Function to perform a fast and simple (primitive) method of microaggregation. (for large datasets)
mafast(obj, variables = NULL, by = NULL, aggr = 3, measure = mean)
either a sdcMicroObj-class
-object or a data.frame
variables to microaggregate.

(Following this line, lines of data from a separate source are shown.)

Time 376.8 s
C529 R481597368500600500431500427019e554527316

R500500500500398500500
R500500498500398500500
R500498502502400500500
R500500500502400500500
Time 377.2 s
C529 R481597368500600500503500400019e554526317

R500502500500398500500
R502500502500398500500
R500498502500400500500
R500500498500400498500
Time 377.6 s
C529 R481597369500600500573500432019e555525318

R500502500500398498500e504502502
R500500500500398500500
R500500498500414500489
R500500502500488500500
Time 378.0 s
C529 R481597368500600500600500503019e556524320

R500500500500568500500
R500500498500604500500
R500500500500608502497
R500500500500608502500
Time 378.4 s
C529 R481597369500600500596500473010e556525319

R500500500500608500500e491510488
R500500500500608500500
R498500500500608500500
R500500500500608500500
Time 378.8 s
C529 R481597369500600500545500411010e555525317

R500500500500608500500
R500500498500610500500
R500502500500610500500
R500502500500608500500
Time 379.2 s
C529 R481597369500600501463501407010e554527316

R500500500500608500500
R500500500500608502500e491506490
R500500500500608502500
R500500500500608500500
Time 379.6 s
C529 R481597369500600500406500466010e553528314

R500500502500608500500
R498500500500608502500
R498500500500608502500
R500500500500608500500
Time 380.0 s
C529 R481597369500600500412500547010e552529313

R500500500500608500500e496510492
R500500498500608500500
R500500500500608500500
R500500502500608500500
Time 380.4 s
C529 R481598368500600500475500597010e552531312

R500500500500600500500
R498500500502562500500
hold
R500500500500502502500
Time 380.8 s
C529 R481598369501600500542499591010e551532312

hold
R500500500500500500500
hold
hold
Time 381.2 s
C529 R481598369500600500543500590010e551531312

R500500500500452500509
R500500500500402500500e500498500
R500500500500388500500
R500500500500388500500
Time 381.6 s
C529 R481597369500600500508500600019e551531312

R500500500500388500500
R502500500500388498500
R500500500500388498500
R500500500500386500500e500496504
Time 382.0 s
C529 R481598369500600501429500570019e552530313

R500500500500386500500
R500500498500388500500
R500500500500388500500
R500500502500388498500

If obj is of class sdcMicroObj the numerical key variables are chosen per default.
grouping variable for microaggregation. If obj is of class sdcMicroObj the strata variables are chosen per default.
aggregation level (default=3)
aggregation statistic, mean, median, trim, onestep (default = mean)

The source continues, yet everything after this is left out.